The remarkable crack-up of the Republican Party’s two-decade wall of unyielding anti-tax absolutism has resulted from a combination of circumstances: the self-induced Republican shock at President Obama’s reelection, expiration of the Bush tax cuts, and Obama’s determination to leverage that event to break the GOP’s opposition to higher revenue. But one of the oddities of it is that the structure of Republican anti-tax absolutism has turned against the cause it was intended to sustain.
The conservative movement is built mainly to prevent Republicans from striking a deal with Democrats to raise taxes. It’s a reaction to the 1990 budget deal between George Bush and the Democrats. The Grover Norquist pledge, the intense distrust of backroom bargaining, the monomaniacal partisan discipline — all these were created so that 1990 would never happen again, just as the French built the Maginot Line so they would never endure the horrors of World War I trench warfare again.
Of course, the Maginot Line was a huge failure. The Germans simply went around it, and once they had outflanked the line, it became a trap that prevented the French military from maneuvering. This is the situation Republicans find themselves in now.
Democrats don’t need to lure Republicans into negotiations in order to raise taxes on the rich. They can just wait until January first and it happens automatically. The more clever of the Republicans realize this and want to strike a deal now, before the Bush tax cuts expire, when they can negotiate from the lower baseline.
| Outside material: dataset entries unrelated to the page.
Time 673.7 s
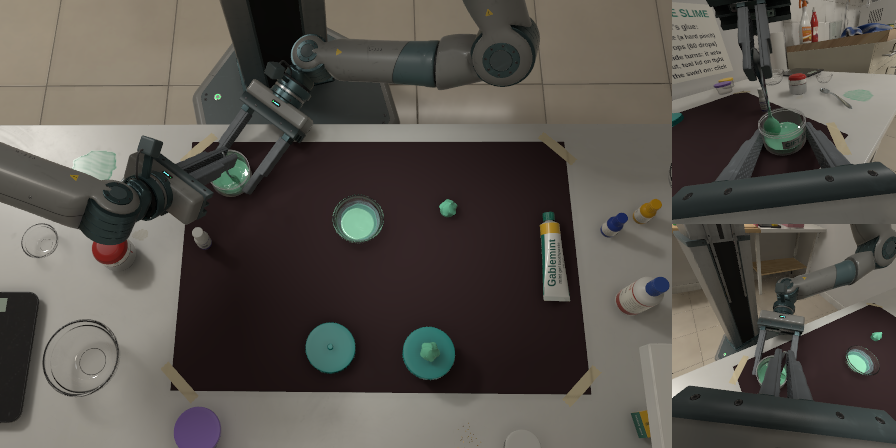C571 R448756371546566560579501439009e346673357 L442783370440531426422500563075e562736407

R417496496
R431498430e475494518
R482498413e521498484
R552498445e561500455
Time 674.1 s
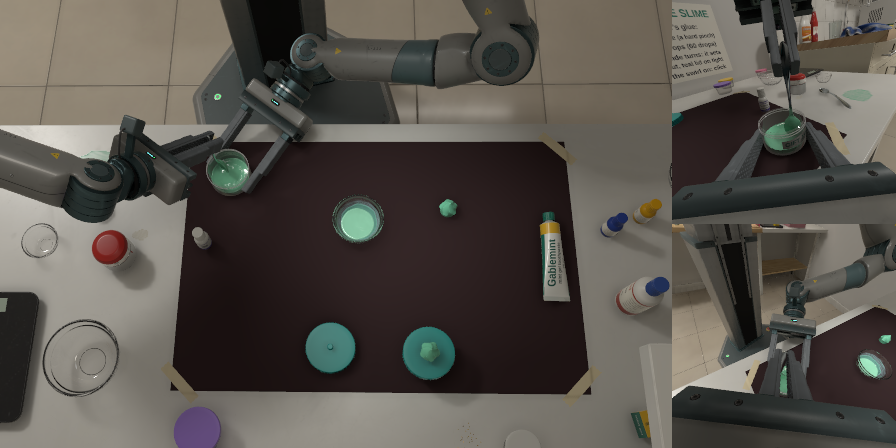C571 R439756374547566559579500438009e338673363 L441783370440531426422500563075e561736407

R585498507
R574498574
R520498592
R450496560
That’s why some members are floating a willingness to submit to a slightly higher tax rate if Obama will agree to a revenue target “well below” the $1.6 trillion he is asking for.
But not only does Obama have no incentive to agree to such a concession, it seems highly unlikely that Republicans in the House could rally the votes for it. Cutting a deal with Obama now means affirmatively voting to raise taxes and courting a scorching backlash from the party base. That’s why Republicans are instead concocting a convoluted plan of standing aside and letting Democrats pass a bill to extend the Bush tax cuts on income under $250,000:
in the absence of such a deal, top GOP aides have been looking for a way to make Democrats bear the political burden of raising taxes on the rich.
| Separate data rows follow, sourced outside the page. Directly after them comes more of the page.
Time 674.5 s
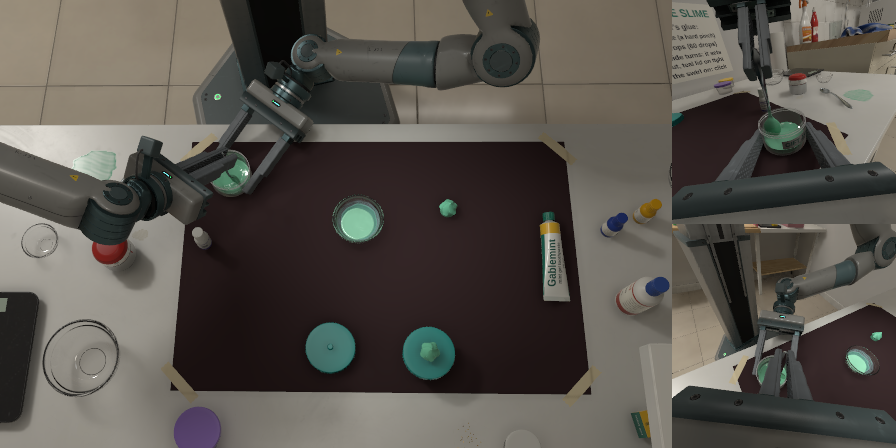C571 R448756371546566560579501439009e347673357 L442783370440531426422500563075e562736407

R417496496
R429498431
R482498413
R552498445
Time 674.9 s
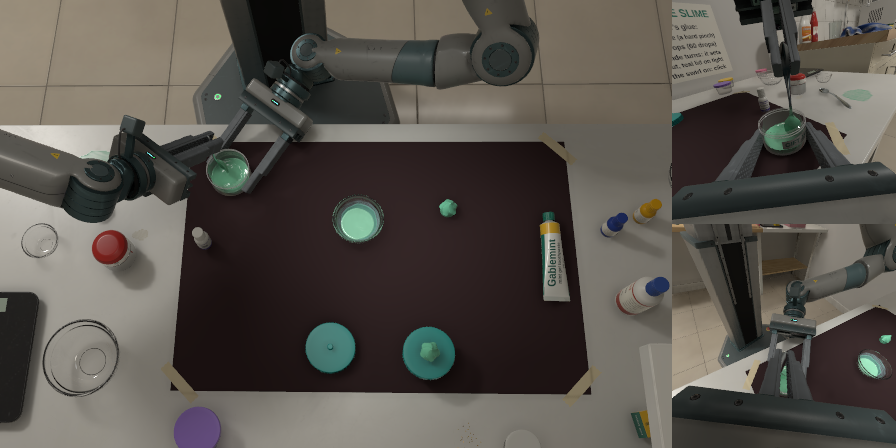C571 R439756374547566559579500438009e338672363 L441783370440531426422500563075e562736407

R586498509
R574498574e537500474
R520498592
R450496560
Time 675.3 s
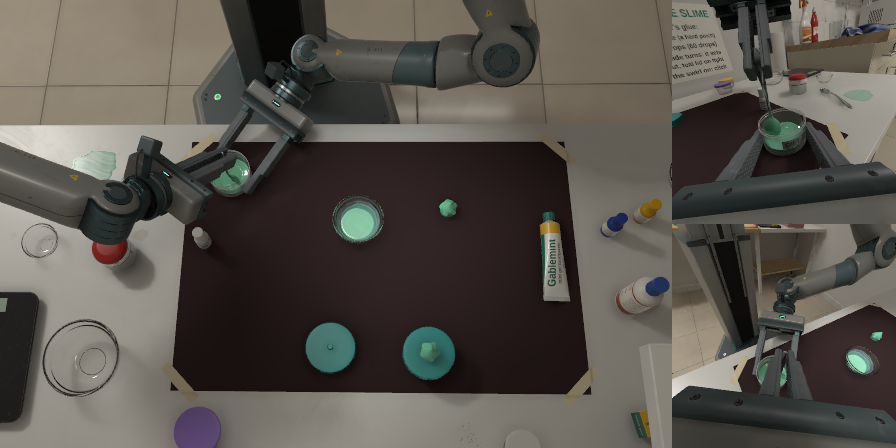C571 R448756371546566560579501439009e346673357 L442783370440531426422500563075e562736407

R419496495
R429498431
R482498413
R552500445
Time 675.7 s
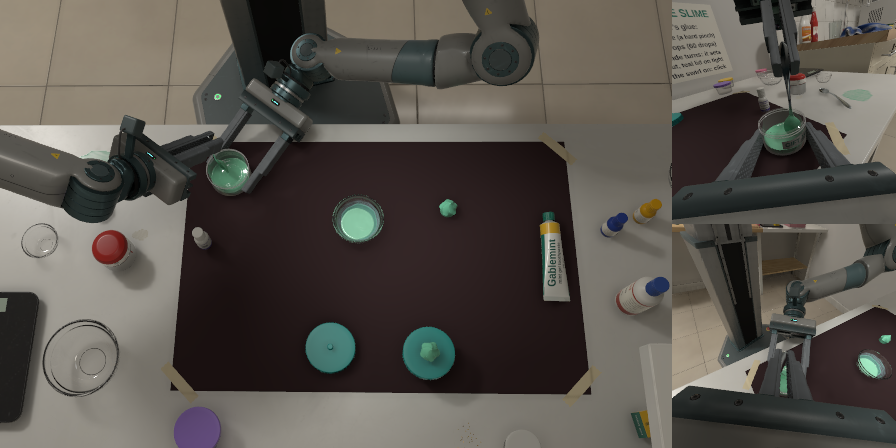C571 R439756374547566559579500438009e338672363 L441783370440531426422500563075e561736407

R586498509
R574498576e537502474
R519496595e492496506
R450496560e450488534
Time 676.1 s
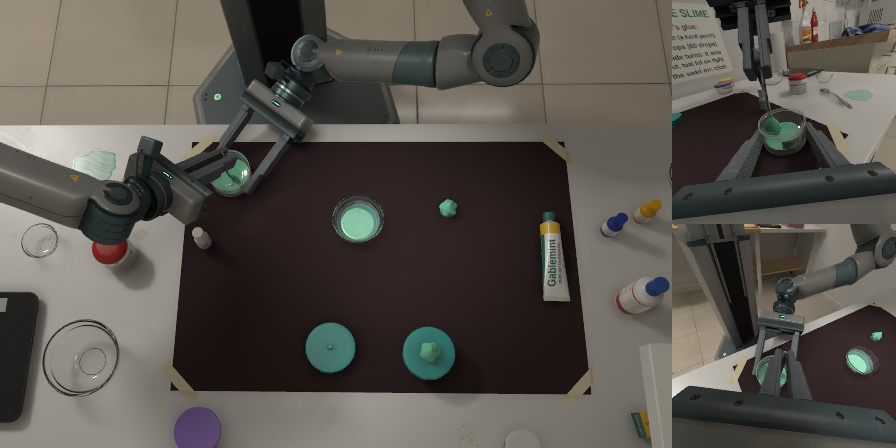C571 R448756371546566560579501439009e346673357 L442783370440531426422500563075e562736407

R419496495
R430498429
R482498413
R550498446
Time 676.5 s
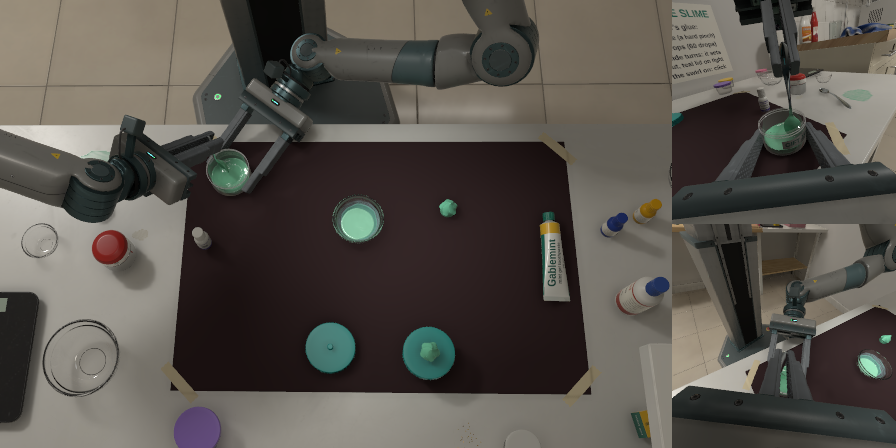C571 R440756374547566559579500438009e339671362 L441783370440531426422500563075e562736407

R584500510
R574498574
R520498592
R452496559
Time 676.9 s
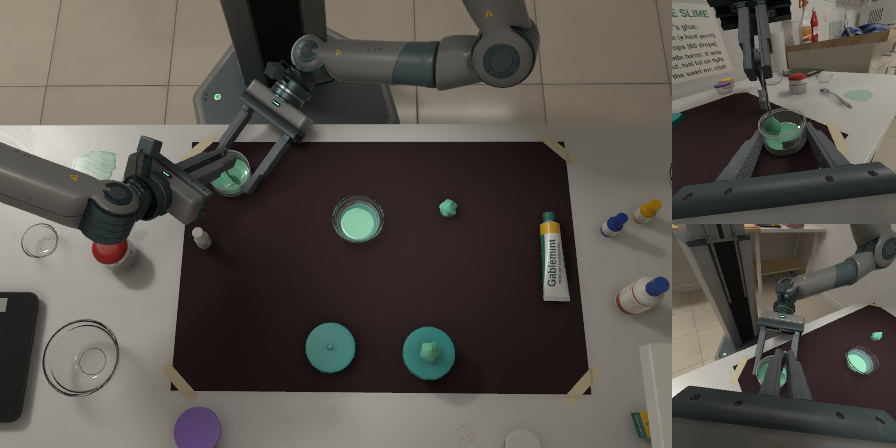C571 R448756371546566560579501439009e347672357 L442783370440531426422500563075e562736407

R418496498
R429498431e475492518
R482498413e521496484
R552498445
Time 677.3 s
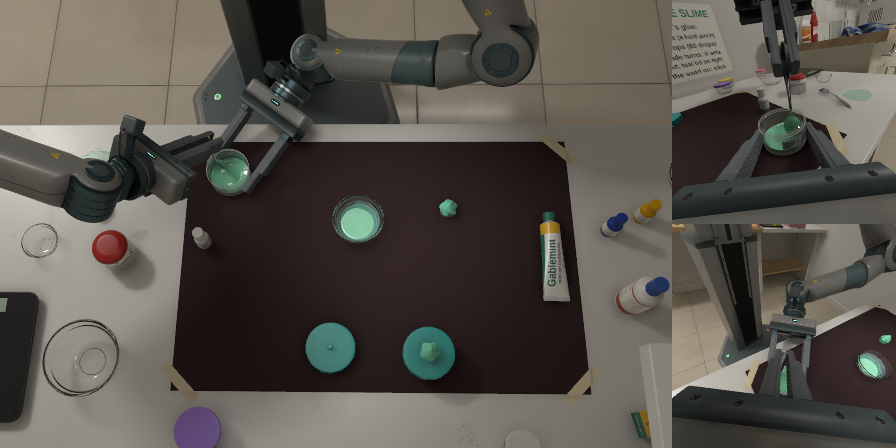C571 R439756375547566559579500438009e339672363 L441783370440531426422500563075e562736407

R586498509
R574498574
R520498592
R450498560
It could work like this: The Republican-controlled House could adopt two competing bills. One, supported primarily by Republicans, would extend the expiring low tax rates for all households, including the rich. The second, supported primarily by Democrats, would extend the current low rates only on income less than $250,000 a year, allowing rates for the wealthy to increase. Both measures would go to the Democratic-controlled Senate, which would then pass only the Democratic bill.
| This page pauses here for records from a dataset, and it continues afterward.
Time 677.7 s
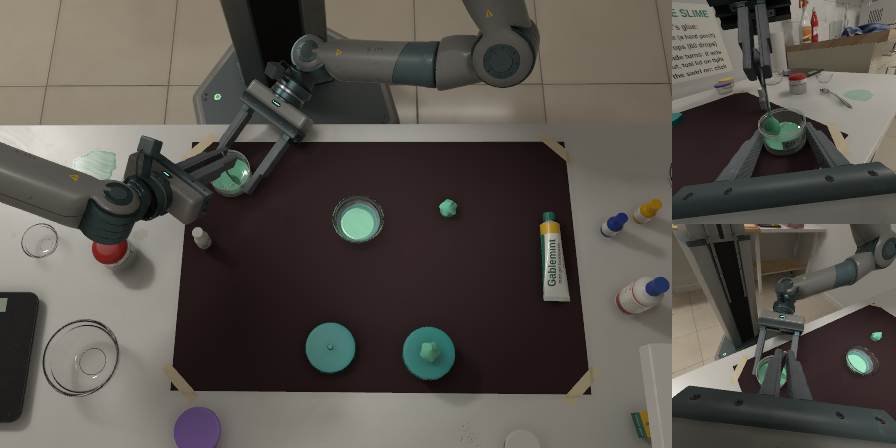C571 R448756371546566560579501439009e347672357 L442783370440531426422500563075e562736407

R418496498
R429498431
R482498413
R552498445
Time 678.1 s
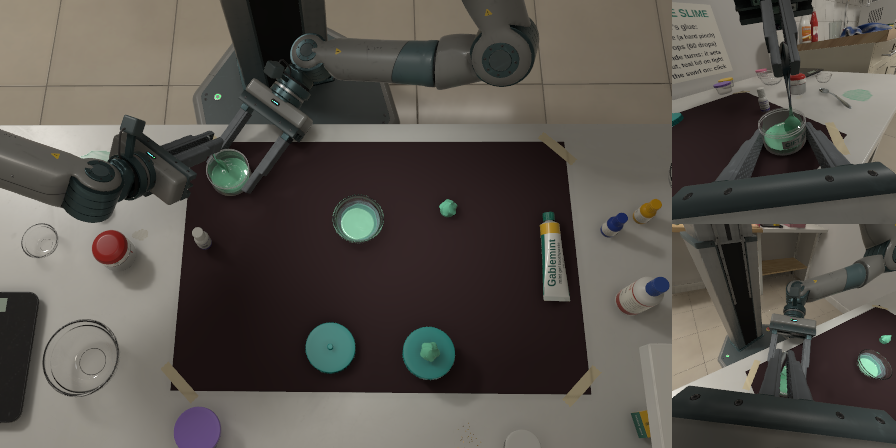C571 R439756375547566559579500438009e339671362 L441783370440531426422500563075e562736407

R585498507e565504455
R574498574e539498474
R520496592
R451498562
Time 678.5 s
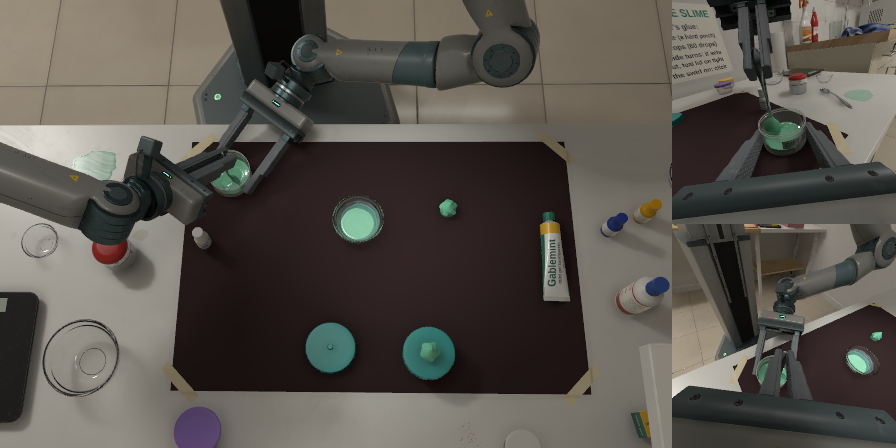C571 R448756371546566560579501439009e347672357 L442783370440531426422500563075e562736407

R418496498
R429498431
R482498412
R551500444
Once that happens, then we have a trillion dollars in new revenue. Getting the rest of what Obama wants would be a snap.
Republicans are only contemplating this method because it follows the path of least resistance, a path dictated by the conservative movement’s paranoia about a budget sellout. It doesn’t require an agreement with Obama or an affirmative vote to raise taxes. But it also gives Obama the strongest leverage to ultimately set revenue levels. Republicans have constructed all their anti-tax defenses against a bipartisan budget deal, never imagining that higher taxes would transpire through legislative inaction rather than action.
Republicans are following a path that is likely to lead to higher taxes because the entrenched methods of anti-tax politics are preventing them from maneuvering. The conservative movement is designed to prevent a compromise, when compromise is the thing Republicans most need in order to hold taxes low.